Segundo Zaluar (2004, p. 13), a associação do uso de drogas e armas de fogo, dinheiro no bolso, conquista de mulheres, do enfrentamento da morte e a concepção de um indivíduo completamente autônomo e livre, revela que as práticas do mundo do tráfico se vinculam a um etos da virilidade, que por sua vez é centrado na idéia de chefe. Talvez por isso, observa-se a completa perda dos valores da vida nas comunidades assoladas pelo tráfico. Para o tráfico não há distinção de valores, isto é, o usuário que deve R$ 5,00 tem o mesmo tratamento daquele que possui uma dívida de R$ 50,00. Caso o débito não seja zerado, nas duas circunstâncias a vida se torna moeda de troca.

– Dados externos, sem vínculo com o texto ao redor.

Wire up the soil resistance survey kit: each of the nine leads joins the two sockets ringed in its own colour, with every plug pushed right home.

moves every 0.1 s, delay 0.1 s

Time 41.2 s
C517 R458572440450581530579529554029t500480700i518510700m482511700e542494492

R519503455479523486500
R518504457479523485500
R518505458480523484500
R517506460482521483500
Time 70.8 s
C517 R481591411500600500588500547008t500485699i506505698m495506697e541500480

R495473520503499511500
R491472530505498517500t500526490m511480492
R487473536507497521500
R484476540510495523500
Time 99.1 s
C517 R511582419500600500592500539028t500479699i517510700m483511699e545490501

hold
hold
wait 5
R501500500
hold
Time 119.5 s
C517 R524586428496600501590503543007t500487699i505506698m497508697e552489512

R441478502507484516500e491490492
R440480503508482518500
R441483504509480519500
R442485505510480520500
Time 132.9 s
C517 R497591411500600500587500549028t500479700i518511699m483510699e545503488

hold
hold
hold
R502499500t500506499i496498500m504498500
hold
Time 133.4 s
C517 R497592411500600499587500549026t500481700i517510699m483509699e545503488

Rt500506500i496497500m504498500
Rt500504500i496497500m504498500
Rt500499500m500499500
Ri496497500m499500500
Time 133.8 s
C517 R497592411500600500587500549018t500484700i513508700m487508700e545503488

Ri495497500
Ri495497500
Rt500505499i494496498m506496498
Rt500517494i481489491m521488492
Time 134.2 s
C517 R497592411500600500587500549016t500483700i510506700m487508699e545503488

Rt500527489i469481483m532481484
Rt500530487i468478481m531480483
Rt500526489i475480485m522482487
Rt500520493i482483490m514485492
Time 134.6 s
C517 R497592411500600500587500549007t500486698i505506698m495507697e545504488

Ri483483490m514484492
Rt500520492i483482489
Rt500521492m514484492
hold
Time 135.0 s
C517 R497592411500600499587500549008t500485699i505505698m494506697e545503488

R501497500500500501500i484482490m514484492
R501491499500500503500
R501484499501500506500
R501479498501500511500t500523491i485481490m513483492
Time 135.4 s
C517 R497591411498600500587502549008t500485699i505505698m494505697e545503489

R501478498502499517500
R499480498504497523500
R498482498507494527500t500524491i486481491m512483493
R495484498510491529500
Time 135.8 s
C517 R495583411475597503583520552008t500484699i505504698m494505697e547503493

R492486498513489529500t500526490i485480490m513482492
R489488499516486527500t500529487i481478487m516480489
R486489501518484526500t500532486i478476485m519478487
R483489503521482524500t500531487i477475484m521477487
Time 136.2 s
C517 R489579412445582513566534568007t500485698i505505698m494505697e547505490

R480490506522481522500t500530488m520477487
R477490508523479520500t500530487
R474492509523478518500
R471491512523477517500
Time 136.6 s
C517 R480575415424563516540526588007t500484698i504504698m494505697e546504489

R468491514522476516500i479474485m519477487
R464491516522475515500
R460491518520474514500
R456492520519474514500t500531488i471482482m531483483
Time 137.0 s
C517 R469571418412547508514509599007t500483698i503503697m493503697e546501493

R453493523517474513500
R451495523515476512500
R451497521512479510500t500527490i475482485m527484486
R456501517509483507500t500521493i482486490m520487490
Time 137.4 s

Em meio à desestruturação familiar, descrédito e insegurança social, falta de espaço e escolarização para um trabalho qualificado, ineficiência de serviços e equipamentos coletivos que proporcionem condições básicas de vida, ambiente degradado, apelo midiático ao consumismo exacerbado e a espetacularização da violência (alguns destes aspectos serão melhor explorados nos próximos subitens),

parte dos adolescentes e jovens dos bairros desprivilegiados passam a ver os traficantes, que possuem cargos mais altos (soldados, vapor, fiel, sub-gerente, gerente da boca, gerente geral, dono) como modelos de heróis.

A transformação quase mágica da vida sofrida de seus familiares e as chances de tornar possível o acesso aos bens de consumo da moda (celular, acessórios, roupas e outros produtos ostentados pelas classes privilegiadas) são os ingredientes básicos que levam parte dos jovens das comunidades desprivilegiadas para o mundo do tráfico. Com o recurso da droga, o adolescente expressa toda a fantasia de poder. A “viajem” anula as barreiras e frustrações, fazendo com que ele se sinta visível à sociedade que outrora o deserdou.

As expectativas de participar das investidas de assaltos e roubos, integrar a gangue, sentir-se mais forte diante dos inimigos, portar armas e de ascender na hierarquia da estrutura organizacional da “boca de fumo” nutrem o imaginário desses jovens. Entretanto, eles sabem que o ingresso no mundo do tráfico denota perdas importantes, como a morte prematura.

A partir daí, compreende-se por que tantos jovens matam-se uns aos outros devido a brigas e rivalidades individuais e comerciais, “seguindo o padrão estabelecido pelo crime organizado, que, além de criar as regras terroristas de lealdade e submissão, distribui-lhes fartamente armas de fogo moderníssimas” (ZALUAR, 2004, p. 34). A respeito das armas de fogo, instrumento utilizado para impor respeito e dominação nos bairros assolados pelo tráfico de drogas ilícitas e disseminar a cultura do medo em toda a cidade, o mapa da figura 22 revela que o registro dos Crimes de Armas e Munições - CAM apresenta-se concentrado justamente nas áreas que evidenciaram altos graus de concentração de Crimes de Tráfico de Drogas Ilícitas - CTDI e/ou Crimes Violentos contra a Pessoa - CVPES. Isso pode ser melhor corroborado pela análise cartográfica conjugada das figuras 10, 21 e 22.